Testosterone Enanthate a long acting form of the parent hormone testosterone. In this particular case, the parent hormone has been attached to the Enanthate ester to delay its release into the bloodstream over several days.
Testosterone was first synthesized by being isolated from an animal source in 1935. Many different esters, including enanthate, have been attached to the parent hormone since then.
Testosterone Enanthate is the most popular form of testosterone prescribed everywhere in the world except for the United States, where the very similar Testosterone Cypionate is typically preferred. The most common form of Tesosterone Enanthate (other then generic or underground) available in the United States is called “Delatestryl.”
Testosterone exerts both genomic and non-genomic effects in the human body. This means that while many of testosterone’s effects are mediated by the androgen receptor, and gene transcription, many also occur without such stimulation. Testosterone promotes health and well-being, enhances libido, increases energy and promotes fat loss. It can also boost immunity. Testosterone aids in gaining and preserving lean muscle mass. It prevents against bone loss as well as heart disease.
Testosterone Enanthate has a release time of between 8-10 days. It is typically injected once every one to three weeks, though some users opt for a twice a week frequency as well. This version of testosterone will cause the usual side effects associated with Testosterone, including: hair loss, acne, gynecomastia and eventual cessation of the body’s natural testosterone production. Many of these side effects can be associated (if not totally attributed) with the conversion of Testosterone into Dihydrotestosterone and estrogen.
Testosterone’s anabolic/androgenic effects are dependant upon the dose administered; usually the higher the dose, the better the results (1).

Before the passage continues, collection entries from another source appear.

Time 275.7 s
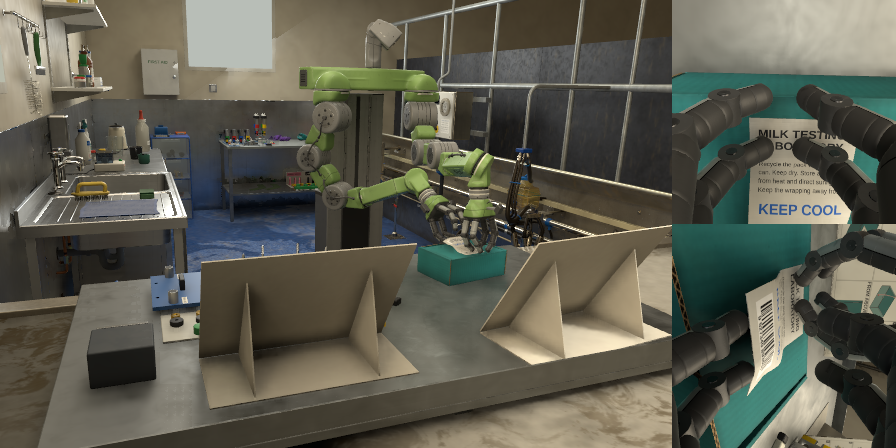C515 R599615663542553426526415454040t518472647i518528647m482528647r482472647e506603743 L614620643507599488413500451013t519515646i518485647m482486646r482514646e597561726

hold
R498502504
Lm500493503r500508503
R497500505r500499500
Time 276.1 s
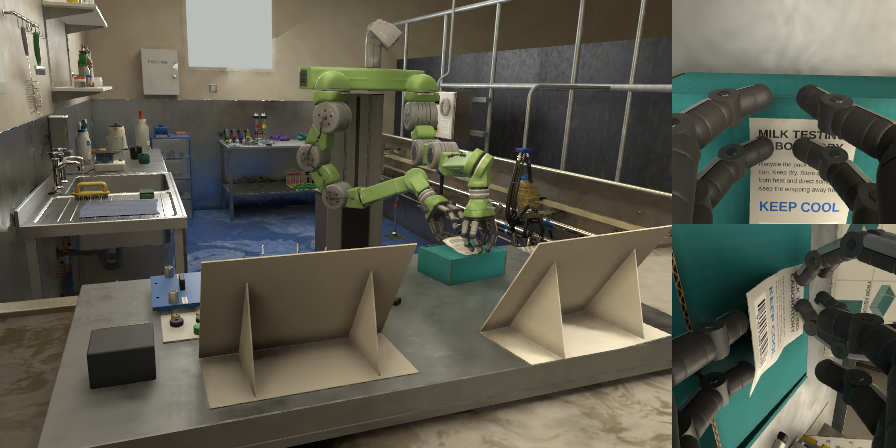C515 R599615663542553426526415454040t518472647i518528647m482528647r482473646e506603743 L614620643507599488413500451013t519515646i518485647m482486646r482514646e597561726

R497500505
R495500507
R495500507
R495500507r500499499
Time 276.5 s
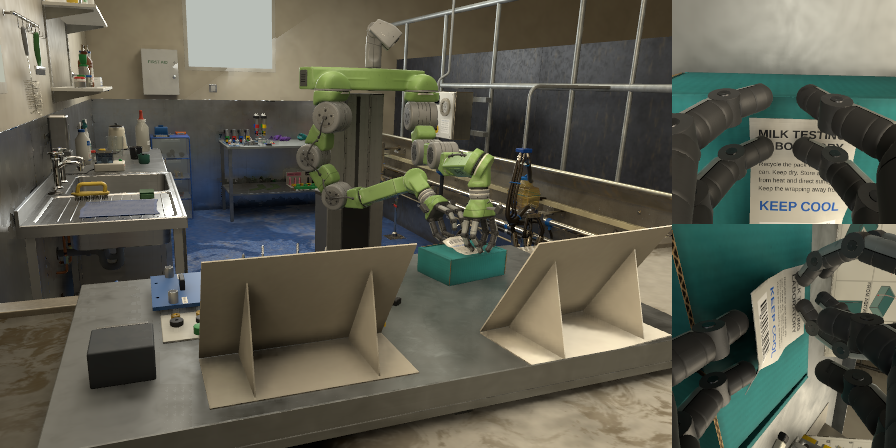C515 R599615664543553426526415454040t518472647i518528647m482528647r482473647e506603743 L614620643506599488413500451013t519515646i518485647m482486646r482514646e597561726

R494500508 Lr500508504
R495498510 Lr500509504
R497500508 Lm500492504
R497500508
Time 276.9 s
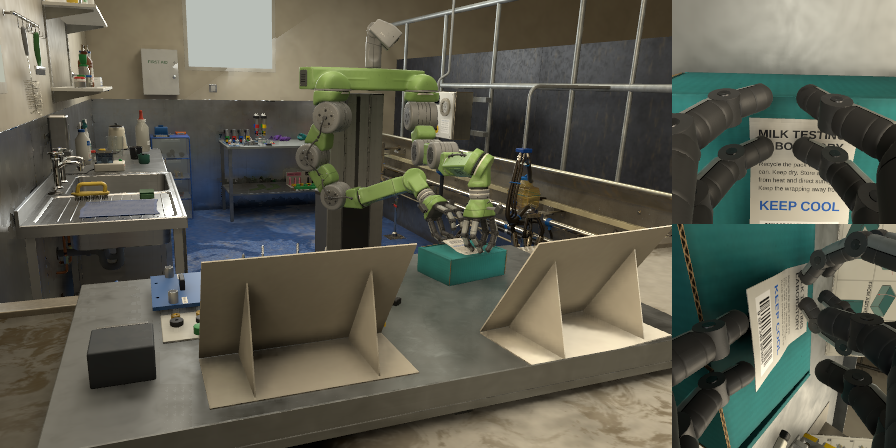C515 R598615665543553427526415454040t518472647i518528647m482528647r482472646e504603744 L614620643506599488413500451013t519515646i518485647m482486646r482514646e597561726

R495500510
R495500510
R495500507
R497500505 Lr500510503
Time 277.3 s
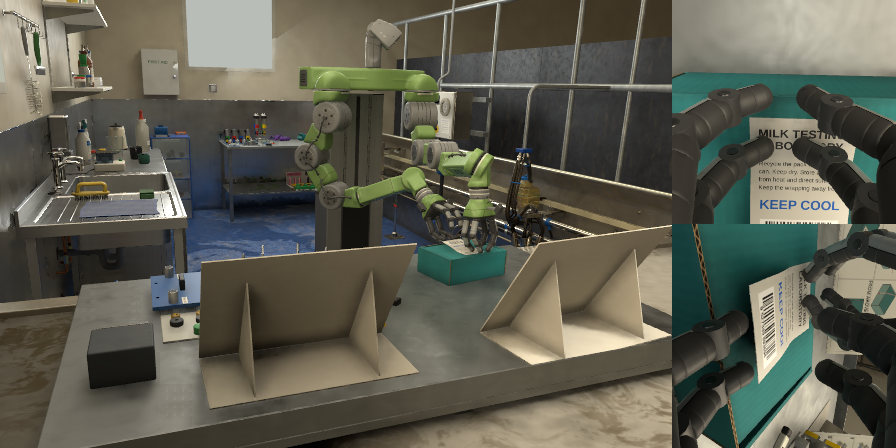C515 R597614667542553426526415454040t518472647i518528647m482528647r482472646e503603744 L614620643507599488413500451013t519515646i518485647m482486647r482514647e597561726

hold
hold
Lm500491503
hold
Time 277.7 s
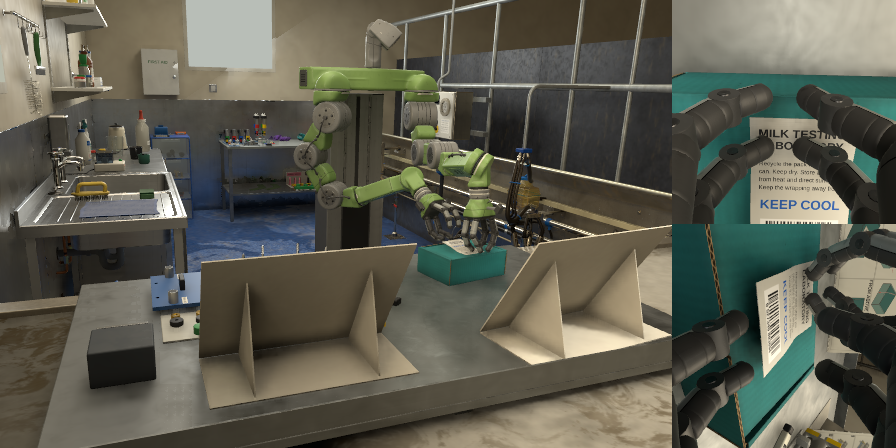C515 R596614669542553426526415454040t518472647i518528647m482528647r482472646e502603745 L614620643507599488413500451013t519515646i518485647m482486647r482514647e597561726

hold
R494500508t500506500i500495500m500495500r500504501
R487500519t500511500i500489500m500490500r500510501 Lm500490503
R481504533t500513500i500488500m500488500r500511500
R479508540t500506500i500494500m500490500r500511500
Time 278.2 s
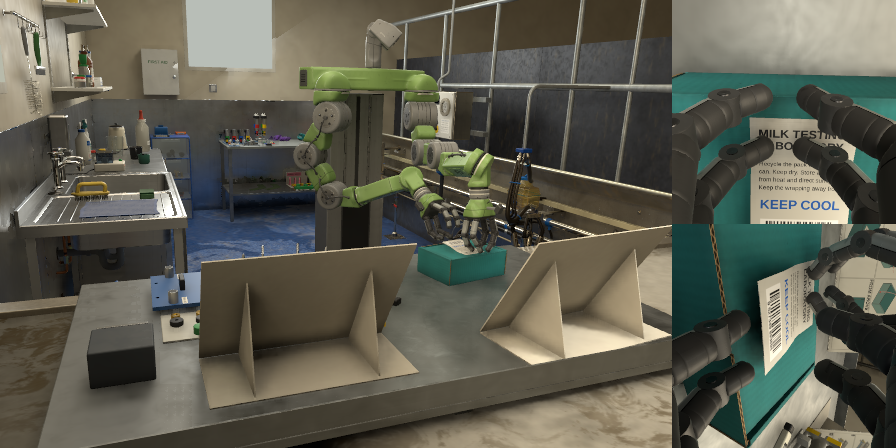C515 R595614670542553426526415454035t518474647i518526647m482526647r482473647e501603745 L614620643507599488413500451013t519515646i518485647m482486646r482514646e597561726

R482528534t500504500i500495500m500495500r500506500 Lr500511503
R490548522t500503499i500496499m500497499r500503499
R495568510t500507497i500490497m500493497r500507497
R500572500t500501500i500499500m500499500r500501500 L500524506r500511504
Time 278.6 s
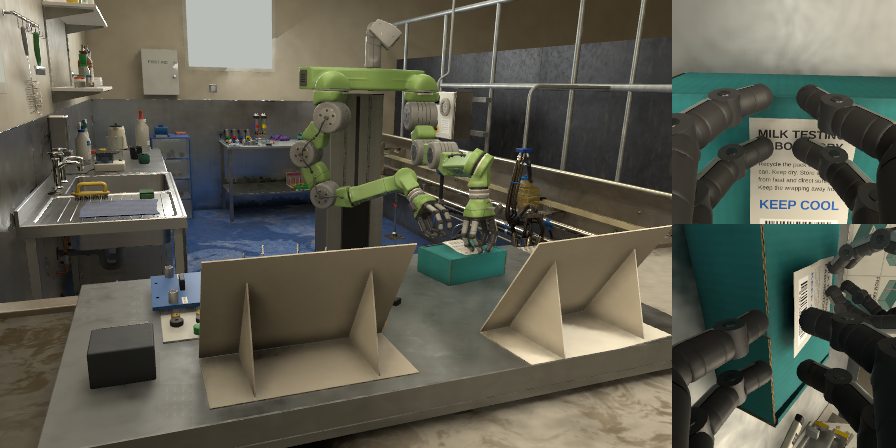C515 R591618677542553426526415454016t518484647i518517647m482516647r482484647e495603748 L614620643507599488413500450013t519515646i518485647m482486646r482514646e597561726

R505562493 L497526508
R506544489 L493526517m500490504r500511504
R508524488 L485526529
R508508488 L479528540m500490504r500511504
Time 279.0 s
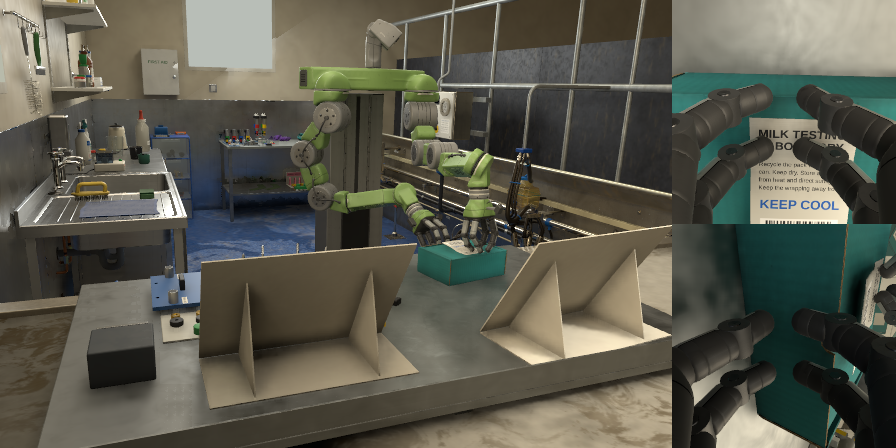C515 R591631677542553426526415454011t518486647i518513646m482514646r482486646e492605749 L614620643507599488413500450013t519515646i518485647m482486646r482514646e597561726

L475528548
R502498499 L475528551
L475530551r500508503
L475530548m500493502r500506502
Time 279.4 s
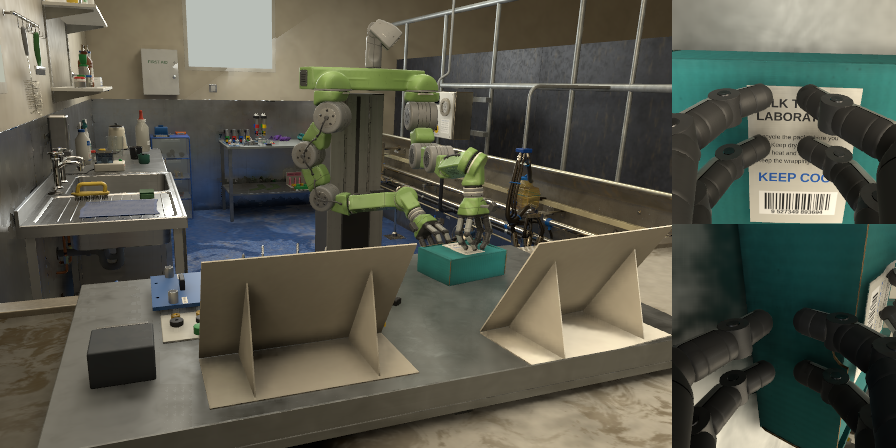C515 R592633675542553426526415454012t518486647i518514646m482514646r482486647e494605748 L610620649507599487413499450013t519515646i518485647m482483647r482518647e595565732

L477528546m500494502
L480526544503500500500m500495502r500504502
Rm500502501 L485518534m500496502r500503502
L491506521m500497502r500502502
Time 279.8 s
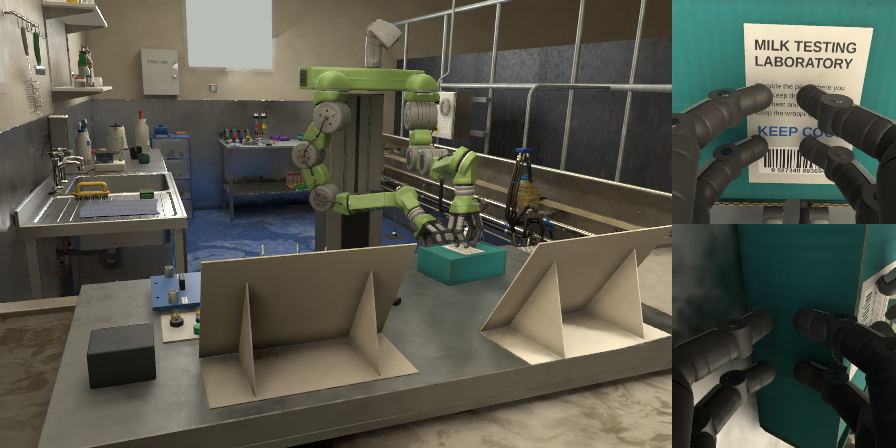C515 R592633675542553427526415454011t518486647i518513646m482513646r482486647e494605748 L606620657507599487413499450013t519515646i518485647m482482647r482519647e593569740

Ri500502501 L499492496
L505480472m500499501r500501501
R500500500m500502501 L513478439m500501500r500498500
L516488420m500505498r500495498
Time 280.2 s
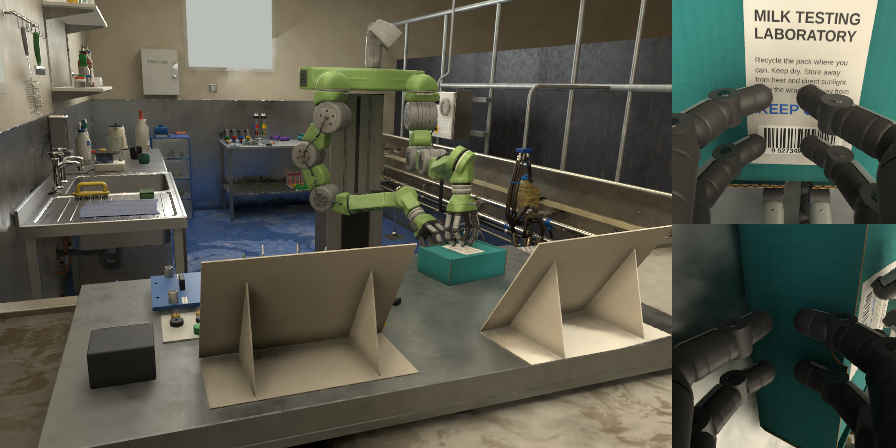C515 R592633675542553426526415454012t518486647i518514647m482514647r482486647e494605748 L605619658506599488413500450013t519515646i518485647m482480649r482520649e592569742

In a study done on Testosterone Enanthate, a dose as high as 600 mg’s produced better results in subjects compared to those who received lower doses. The most fat was lost and lean body mass, strength and size was gained by the group who used the highest dose (600 mg/week), when compared to any of the lower doses studied (2). In the same study, HDL cholesterol was lowered and some acne was experienced by the subjects. There was roughly a 15% gain in Lean Body Mass from 20 weeks of 600mgs/week of testosterone enanthate. HDL cholesterol was also lowered and the subjects experienced acne.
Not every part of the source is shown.